Na União Soviética, quem se opunha ao sistema era considerado maluco e tratado de acordo com essa avaliação. Assim os gângsteres que dirigiam aquele regime procuravam precaver-se contra os adversários de cujas mãos temiam receber, mais cedo ou mais tarde, os castigos pelos seus crimes. Hoje, os antigos perseguidores dos “malucos” afirmam que, no fundo, sempre concordaram com eles. Em entrevista publicada na ISTOÉ de 19 de novembro, Luiz Carlos Mendonça de Barros me descreve como maluco, “para dizer o menos”.

Num jornal eletrônico, que figura entre os negócios deste mesmo falastrão da tucanalha, cujos acertos telefônicos desvendaram, recentemente, a natureza do regime sob o qual vivemos, o blefe continua. Alega-se que eu prego o fim dos partidos políticos e dos sindicatos, organizações que me dediquei a estudar e a fortalecer como instrumentos indispensáveis da democracia. Franklin Roosevelt dizia querer ser julgado pelo critério de quem eram seus inimigos. Vejam quem são os meus.

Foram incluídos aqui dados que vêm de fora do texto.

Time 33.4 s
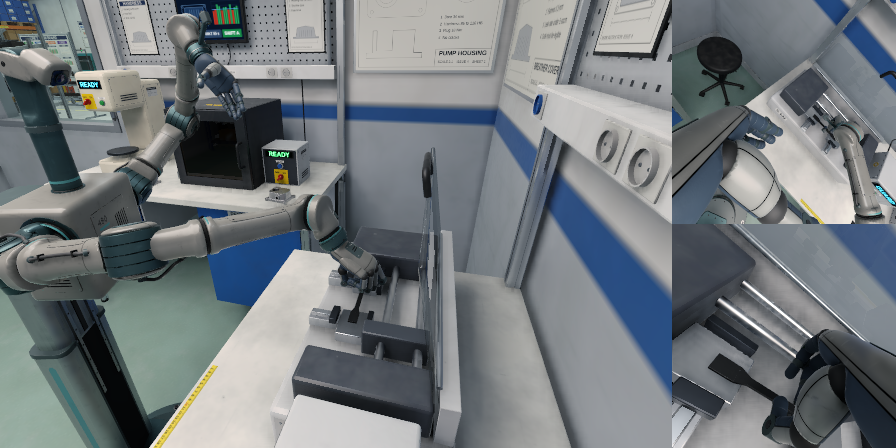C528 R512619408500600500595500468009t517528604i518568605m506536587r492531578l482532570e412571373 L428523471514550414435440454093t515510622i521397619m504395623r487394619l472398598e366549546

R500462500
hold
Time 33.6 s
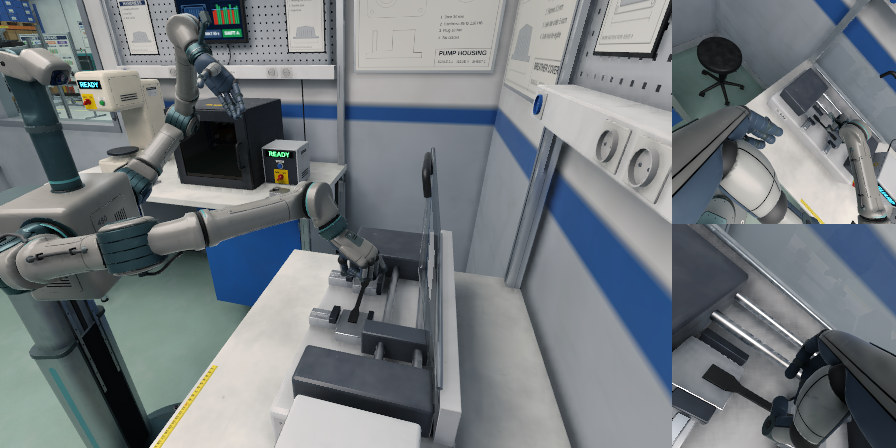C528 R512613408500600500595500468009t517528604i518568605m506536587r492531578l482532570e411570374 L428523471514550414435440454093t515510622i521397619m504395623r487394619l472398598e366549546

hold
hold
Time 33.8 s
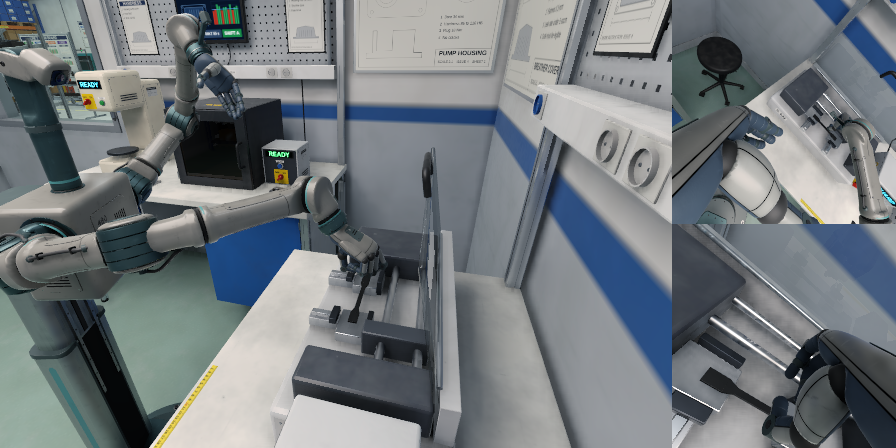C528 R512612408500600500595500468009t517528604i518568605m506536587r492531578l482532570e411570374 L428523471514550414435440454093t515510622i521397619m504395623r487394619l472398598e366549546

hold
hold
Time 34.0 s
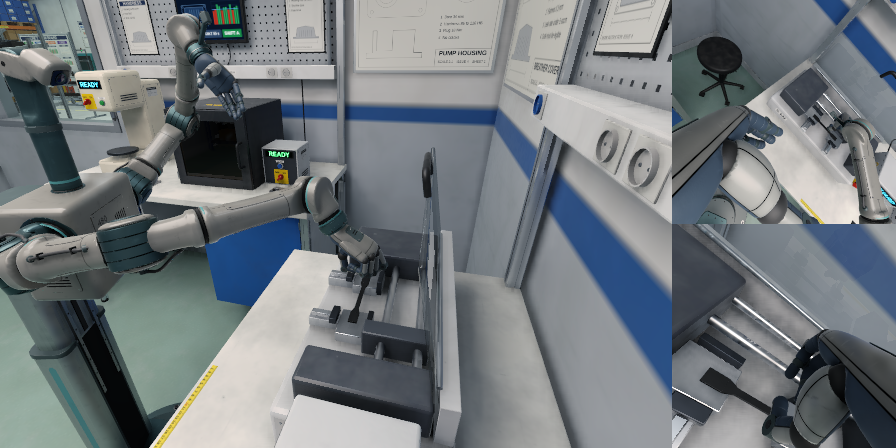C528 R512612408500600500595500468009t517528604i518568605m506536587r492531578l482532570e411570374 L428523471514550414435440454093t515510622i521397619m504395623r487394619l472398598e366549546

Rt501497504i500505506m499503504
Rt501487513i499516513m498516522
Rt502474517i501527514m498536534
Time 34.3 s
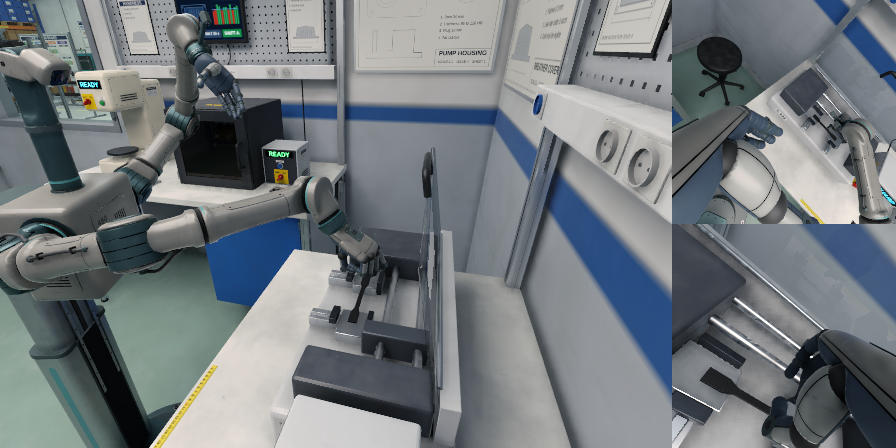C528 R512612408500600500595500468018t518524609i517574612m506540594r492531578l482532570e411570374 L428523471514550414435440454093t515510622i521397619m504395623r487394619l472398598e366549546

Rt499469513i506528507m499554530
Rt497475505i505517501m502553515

Todos os opositores responsáveis pelo rumo que o governo atual impôs ao País nos convencem de que a alternativa que o Brasil precisa tem de ser modesta e sóbria para se tornar viável. Almejo para meu país uma reconstrução abrangente de suas instituições, acompanhada e reforçada pela renovação de seu espírito. Sei, porém, que não é tarefa para já. Tirar o Brasil da estagnação econômica e dar a dezenas de milhões de brasileiros e brasileiras, que já estão tentando se levantar pela auto-ajuda, as armas básicas da ação – segurança, educação, saúde e moradia – é o trabalho de agora. Significa manter e aprofundar parte do esforço que o governo de Fernando Henrique Cardoso continuou: os compromissos com a estabilidade da moeda, o equilíbrio fiscal e a abertura da economia brasileira para o mundo. Temos, porém, de reconciliar esses compromissos com um caminho que aproveite melhor a energia de todos. Dinheiro bastante para o governo cumprir suas obrigações, tanto com os credores quanto com os cidadãos, só o conseguiremos tributando o consumo e desonerando a produção. Poupança que nos torne mais independentes dos caprichos da finança internacional, só a teremos impondo a quem ganhe mais a obrigação de poupar mais. E criando fundos, privados e públicos, para receber parte deste dinheiro e investi-lo na produção. Com base fiscal mais sólida e poupança maior, poderemos, dentro das regras do mercado, baixar os juros e alongar os prazos da dívida pública, sem desonrar compromisso algum.

Retomada sustentável do crescimento econômico sustentável só haverá quando abrirmos, em favor de uma multidão de empreendimentos emergentes, o acesso ao crédito, à tecnologia e à exportação. É inaceitável escolher entre um Estado que nada faz pela produção e um Estado que, em nome da produção, empresta dinheiro barato a uma panelinha de apaniguados.

Aí, sim, poderemos começar a cumprir a agenda social do País. Na segurança, penas mais severas, impostas em prisões humanizadas. Na educação, associar os governos federal, estaduais e municipais em colegiados que vigiem a execução de investimento por aluno e de desempenho educacional de cada escola. E retreinem os professores, acabando com a decoreba e instituindo um ensino voltado para o cultivo de capacidades conceituais e práticas. Na saúde, redirecionar a maior parte do dinheiro público, desviado para os provedores privados do SUS, ao resgate do sistema público. Em matéria de moradia, regularizar, em colaboração com os municípios, a posse da terra na periferia das áreas metropolitanas e oferecer às populações recursos e conhecimentos para poderem construir.

E, como base política da agenda social, criar um regime de partidos fortes. Ainda que mínimo e moderado, este programa mudaria, a fundo, o País. Daria aos brasileiros meios para ficar de pé. Devolveria ao Brasil a confiança em si próprio. O que pode parecer maluquice, embora não seja, é a esperança, acalentada por quase toda a Nação, de ver condenados e presos os homens que, sob o véu de supostas reformas, radicalizaram nas tentativas de favorecimento, no tráfico de influência e na vazão de informações privilegiadas, tripudiando nos arranjos entre o dinheiro e o poder. Pô-los atrás de grades não é luxo nem devaneio. Será um sinal de que o Brasil entrou na posse de si mesmo.

Para isso, como para tudo de mais urgente no nosso país, só falta um governo que prefira ser admirado em São Paulo a ser admirado em Londres. E que faça o que os Estados Unidos fizeram em vez de fazer o que dizem. Roberto Mangabeira Unger (foto) é professor em Harvard e pertence aos quadros do PPS.